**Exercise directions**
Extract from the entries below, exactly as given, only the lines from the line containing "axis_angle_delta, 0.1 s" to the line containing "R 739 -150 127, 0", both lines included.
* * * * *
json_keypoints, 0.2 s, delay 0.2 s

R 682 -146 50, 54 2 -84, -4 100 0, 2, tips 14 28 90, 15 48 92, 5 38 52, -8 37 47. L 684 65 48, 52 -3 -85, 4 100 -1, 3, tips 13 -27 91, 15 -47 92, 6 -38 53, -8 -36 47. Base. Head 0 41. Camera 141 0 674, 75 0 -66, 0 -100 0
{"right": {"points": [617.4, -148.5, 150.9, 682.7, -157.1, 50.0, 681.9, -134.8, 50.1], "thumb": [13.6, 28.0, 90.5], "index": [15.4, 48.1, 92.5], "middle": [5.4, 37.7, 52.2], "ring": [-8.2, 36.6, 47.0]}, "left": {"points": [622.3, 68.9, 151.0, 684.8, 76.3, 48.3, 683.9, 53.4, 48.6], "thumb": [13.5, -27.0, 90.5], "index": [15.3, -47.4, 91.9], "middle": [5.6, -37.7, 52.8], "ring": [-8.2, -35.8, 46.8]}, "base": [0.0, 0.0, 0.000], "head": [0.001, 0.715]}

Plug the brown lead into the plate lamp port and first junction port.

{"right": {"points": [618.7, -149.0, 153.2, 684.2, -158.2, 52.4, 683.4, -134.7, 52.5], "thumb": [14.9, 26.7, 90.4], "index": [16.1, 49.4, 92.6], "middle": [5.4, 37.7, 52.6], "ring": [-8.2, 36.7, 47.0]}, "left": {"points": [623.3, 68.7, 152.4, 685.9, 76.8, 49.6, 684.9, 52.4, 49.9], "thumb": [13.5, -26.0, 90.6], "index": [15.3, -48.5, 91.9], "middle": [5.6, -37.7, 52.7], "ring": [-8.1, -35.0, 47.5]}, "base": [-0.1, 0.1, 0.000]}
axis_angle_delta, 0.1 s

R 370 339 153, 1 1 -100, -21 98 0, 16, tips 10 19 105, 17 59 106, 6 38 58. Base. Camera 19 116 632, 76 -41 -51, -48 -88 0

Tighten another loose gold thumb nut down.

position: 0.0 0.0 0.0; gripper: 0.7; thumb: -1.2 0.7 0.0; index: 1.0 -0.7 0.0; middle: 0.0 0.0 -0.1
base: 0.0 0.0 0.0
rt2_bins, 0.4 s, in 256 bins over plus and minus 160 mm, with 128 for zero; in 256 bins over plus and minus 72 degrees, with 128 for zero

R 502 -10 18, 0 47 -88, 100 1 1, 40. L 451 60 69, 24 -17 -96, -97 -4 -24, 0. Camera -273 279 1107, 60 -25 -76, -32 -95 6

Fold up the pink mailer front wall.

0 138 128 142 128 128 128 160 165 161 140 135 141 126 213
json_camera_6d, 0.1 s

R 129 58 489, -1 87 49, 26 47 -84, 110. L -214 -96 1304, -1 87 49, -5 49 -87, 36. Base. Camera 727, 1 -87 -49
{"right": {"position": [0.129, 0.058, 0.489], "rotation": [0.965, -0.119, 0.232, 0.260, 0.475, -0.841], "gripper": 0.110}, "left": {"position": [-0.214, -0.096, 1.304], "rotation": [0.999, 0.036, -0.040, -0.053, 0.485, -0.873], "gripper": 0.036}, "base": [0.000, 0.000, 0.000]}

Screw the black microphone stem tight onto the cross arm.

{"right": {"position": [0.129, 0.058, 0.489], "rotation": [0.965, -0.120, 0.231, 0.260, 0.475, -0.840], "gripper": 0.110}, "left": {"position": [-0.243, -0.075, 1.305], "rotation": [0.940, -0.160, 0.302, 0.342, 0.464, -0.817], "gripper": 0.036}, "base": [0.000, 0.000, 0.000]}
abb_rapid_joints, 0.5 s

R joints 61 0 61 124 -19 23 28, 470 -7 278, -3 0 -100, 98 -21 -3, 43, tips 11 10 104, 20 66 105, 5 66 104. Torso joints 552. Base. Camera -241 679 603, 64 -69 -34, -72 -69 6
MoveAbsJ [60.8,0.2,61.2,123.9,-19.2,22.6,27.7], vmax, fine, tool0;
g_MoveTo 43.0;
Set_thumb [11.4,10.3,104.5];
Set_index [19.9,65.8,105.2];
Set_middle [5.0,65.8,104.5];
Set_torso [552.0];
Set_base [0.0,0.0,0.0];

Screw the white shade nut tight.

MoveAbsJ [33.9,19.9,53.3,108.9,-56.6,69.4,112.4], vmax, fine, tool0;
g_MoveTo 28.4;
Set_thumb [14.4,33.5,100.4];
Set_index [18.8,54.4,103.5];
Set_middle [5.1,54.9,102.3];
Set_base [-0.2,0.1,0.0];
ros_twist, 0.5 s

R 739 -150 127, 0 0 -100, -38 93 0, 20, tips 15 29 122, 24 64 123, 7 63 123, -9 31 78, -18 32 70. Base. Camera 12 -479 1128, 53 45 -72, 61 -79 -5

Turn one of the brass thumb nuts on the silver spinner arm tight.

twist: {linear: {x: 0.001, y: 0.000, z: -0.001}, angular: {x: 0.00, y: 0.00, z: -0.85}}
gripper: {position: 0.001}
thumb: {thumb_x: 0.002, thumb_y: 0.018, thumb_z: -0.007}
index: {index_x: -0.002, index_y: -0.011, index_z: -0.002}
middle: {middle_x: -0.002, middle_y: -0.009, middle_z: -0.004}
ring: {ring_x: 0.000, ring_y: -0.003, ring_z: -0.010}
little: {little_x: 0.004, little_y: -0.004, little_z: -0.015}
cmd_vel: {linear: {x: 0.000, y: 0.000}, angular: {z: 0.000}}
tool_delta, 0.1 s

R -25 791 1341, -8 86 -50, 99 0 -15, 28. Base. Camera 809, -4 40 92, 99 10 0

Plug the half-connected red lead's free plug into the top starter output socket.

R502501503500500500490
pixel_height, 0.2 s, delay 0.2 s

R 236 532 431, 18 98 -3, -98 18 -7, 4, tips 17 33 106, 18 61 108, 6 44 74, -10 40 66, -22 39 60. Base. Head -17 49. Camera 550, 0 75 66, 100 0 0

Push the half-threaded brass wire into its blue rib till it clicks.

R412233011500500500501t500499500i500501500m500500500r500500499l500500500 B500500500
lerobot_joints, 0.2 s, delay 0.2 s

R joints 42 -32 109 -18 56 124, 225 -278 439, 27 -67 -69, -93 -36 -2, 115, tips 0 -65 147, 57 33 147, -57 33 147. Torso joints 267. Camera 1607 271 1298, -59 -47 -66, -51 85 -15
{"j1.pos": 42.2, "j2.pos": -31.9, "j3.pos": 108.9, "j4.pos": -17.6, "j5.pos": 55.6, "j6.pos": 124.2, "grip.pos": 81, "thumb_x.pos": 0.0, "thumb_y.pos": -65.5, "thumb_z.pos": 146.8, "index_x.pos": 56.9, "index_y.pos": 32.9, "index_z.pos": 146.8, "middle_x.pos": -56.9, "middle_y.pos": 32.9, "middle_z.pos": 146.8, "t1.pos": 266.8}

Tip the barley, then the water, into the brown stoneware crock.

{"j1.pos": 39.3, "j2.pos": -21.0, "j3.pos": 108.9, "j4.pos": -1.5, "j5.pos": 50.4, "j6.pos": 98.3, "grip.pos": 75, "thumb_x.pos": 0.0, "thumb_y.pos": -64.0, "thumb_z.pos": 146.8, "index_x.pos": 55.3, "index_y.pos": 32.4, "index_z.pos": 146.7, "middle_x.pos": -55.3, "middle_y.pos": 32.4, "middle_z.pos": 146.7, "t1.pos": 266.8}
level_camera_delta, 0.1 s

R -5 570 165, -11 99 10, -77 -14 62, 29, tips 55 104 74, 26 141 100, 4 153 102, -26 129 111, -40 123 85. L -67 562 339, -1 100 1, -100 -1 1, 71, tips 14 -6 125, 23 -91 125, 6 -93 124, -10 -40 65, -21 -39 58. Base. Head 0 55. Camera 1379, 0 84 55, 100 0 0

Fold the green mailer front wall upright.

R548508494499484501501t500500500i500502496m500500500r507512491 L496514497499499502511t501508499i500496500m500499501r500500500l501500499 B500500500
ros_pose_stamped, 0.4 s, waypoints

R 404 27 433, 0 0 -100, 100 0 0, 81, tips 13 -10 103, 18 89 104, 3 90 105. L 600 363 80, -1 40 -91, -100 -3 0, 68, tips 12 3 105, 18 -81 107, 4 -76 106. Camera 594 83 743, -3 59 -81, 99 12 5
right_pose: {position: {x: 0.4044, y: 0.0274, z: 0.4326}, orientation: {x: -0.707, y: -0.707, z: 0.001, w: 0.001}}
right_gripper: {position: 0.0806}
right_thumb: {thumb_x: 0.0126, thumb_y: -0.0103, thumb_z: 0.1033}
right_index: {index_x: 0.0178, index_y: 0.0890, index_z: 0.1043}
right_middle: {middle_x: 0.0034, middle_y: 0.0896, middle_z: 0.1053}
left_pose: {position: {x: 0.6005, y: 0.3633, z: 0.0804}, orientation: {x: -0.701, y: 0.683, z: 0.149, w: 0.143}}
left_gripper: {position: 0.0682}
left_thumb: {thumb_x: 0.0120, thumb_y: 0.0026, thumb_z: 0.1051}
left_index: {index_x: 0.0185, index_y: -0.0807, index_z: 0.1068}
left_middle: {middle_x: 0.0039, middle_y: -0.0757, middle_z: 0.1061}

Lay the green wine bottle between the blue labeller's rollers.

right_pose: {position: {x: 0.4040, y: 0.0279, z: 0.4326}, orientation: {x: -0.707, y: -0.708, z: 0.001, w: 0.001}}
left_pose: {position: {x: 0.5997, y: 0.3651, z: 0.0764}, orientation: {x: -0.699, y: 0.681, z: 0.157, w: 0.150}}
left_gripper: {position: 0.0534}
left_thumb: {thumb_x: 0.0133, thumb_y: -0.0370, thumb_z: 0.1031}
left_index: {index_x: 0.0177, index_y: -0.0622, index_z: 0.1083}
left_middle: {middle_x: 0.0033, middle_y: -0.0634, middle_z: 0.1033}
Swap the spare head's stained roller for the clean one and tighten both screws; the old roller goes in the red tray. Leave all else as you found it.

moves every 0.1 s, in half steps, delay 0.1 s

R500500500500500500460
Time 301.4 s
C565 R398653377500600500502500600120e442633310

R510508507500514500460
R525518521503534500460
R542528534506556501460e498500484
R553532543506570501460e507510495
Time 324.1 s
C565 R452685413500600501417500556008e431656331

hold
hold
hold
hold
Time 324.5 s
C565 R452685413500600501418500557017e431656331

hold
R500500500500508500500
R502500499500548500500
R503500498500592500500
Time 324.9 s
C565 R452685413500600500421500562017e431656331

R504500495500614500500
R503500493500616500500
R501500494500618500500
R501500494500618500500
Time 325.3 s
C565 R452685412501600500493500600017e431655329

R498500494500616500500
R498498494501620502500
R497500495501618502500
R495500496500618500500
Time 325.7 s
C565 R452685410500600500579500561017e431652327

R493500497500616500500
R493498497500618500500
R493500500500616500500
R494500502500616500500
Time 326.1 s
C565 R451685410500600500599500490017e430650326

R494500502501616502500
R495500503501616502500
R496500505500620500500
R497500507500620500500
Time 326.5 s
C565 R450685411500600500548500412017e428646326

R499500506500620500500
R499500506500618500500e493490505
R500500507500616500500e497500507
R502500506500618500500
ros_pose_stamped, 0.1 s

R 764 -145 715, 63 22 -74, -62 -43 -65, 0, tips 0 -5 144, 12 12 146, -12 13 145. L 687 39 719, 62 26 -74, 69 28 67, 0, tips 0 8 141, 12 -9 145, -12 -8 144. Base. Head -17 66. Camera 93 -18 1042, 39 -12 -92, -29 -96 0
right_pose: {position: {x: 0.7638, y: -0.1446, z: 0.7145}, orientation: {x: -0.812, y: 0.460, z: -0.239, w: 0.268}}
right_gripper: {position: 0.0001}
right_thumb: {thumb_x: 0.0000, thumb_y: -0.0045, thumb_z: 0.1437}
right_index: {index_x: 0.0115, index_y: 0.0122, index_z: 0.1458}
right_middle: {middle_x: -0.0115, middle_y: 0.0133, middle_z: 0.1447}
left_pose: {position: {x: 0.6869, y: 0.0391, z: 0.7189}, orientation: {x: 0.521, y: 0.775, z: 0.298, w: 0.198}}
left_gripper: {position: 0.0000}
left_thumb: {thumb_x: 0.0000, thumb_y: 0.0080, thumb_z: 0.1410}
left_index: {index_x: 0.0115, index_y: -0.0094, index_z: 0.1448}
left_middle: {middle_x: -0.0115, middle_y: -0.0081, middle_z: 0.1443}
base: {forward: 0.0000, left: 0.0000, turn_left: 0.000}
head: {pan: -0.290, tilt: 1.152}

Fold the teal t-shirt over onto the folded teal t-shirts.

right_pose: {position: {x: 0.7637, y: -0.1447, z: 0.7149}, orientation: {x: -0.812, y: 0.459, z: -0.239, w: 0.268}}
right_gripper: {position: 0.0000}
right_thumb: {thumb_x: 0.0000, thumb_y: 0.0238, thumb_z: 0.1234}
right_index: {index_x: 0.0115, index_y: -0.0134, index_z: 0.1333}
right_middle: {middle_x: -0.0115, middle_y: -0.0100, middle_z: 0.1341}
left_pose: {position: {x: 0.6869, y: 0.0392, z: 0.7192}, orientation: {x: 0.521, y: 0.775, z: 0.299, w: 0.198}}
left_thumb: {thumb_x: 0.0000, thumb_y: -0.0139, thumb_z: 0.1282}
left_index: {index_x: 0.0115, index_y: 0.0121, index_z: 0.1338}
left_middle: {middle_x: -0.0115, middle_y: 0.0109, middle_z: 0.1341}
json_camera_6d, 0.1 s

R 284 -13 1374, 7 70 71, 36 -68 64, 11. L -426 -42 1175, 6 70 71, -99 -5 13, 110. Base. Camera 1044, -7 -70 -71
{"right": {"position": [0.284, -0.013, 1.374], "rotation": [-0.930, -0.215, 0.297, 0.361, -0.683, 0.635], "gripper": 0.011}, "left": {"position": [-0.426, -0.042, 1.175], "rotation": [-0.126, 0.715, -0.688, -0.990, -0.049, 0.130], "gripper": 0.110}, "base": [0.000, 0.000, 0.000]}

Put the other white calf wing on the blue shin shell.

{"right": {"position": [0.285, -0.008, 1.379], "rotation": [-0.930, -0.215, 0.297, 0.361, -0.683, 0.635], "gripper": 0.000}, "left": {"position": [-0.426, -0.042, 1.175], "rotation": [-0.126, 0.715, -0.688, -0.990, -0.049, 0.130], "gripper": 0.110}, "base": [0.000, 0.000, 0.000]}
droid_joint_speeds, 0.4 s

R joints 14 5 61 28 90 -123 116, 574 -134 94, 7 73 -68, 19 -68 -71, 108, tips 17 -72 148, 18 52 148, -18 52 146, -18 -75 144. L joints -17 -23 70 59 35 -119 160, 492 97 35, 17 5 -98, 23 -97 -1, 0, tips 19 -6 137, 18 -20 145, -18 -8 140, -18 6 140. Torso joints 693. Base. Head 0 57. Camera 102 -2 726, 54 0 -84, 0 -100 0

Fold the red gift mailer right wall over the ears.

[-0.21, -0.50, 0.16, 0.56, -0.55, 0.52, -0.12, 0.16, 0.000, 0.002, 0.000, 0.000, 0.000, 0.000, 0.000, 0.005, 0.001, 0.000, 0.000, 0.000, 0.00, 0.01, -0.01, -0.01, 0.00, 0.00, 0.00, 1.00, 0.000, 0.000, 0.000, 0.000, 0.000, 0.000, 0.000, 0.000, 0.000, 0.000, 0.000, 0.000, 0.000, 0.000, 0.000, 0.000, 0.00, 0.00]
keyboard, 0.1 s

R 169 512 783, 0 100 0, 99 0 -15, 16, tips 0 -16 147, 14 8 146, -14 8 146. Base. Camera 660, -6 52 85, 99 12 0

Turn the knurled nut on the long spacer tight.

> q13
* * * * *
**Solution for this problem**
axis_angle_delta, 0.1 s

R 370 339 153, 1 1 -100, -21 98 0, 16, tips 10 19 105, 17 59 106, 6 38 58. Base. Camera 19 116 632, 76 -41 -51, -48 -88 0

Tighten another loose gold thumb nut down.

position: 0.0 0.0 0.0; gripper: 0.7; thumb: -1.2 0.7 0.0; index: 1.0 -0.7 0.0; middle: 0.0 0.0 -0.1
base: 0.0 0.0 0.0
rt2_bins, 0.4 s, in 256 bins over plus and minus 160 mm, with 128 for zero; in 256 bins over plus and minus 72 degrees, with 128 for zero

R 502 -10 18, 0 47 -88, 100 1 1, 40. L 451 60 69, 24 -17 -96, -97 -4 -24, 0. Camera -273 279 1107, 60 -25 -76, -32 -95 6

Fold up the pink mailer front wall.

0 138 128 142 128 128 128 160 165 161 140 135 141 126 213
json_camera_6d, 0.1 s

R 129 58 489, -1 87 49, 26 47 -84, 110. L -214 -96 1304, -1 87 49, -5 49 -87, 36. Base. Camera 727, 1 -87 -49
{"right": {"position": [0.129, 0.058, 0.489], "rotation": [0.965, -0.119, 0.232, 0.260, 0.475, -0.841], "gripper": 0.110}, "left": {"position": [-0.214, -0.096, 1.304], "rotation": [0.999, 0.036, -0.040, -0.053, 0.485, -0.873], "gripper": 0.036}, "base": [0.000, 0.000, 0.000]}

Screw the black microphone stem tight onto the cross arm.

{"right": {"position": [0.129, 0.058, 0.489], "rotation": [0.965, -0.120, 0.231, 0.260, 0.475, -0.840], "gripper": 0.110}, "left": {"position": [-0.243, -0.075, 1.305], "rotation": [0.940, -0.160, 0.302, 0.342, 0.464, -0.817], "gripper": 0.036}, "base": [0.000, 0.000, 0.000]}
abb_rapid_joints, 0.5 s

R joints 61 0 61 124 -19 23 28, 470 -7 278, -3 0 -100, 98 -21 -3, 43, tips 11 10 104, 20 66 105, 5 66 104. Torso joints 552. Base. Camera -241 679 603, 64 -69 -34, -72 -69 6
MoveAbsJ [60.8,0.2,61.2,123.9,-19.2,22.6,27.7], vmax, fine, tool0;
g_MoveTo 43.0;
Set_thumb [11.4,10.3,104.5];
Set_index [19.9,65.8,105.2];
Set_middle [5.0,65.8,104.5];
Set_torso [552.0];
Set_base [0.0,0.0,0.0];

Screw the white shade nut tight.

MoveAbsJ [33.9,19.9,53.3,108.9,-56.6,69.4,112.4], vmax, fine, tool0;
g_MoveTo 28.4;
Set_thumb [14.4,33.5,100.4];
Set_index [18.8,54.4,103.5];
Set_middle [5.1,54.9,102.3];
Set_base [-0.2,0.1,0.0];
ros_twist, 0.5 s

R 739 -150 127, 0 0 -100, -38 93 0, 20, tips 15 29 122, 24 64 123, 7 63 123, -9 31 78, -18 32 70. Base. Camera 12 -479 1128, 53 45 -72, 61 -79 -5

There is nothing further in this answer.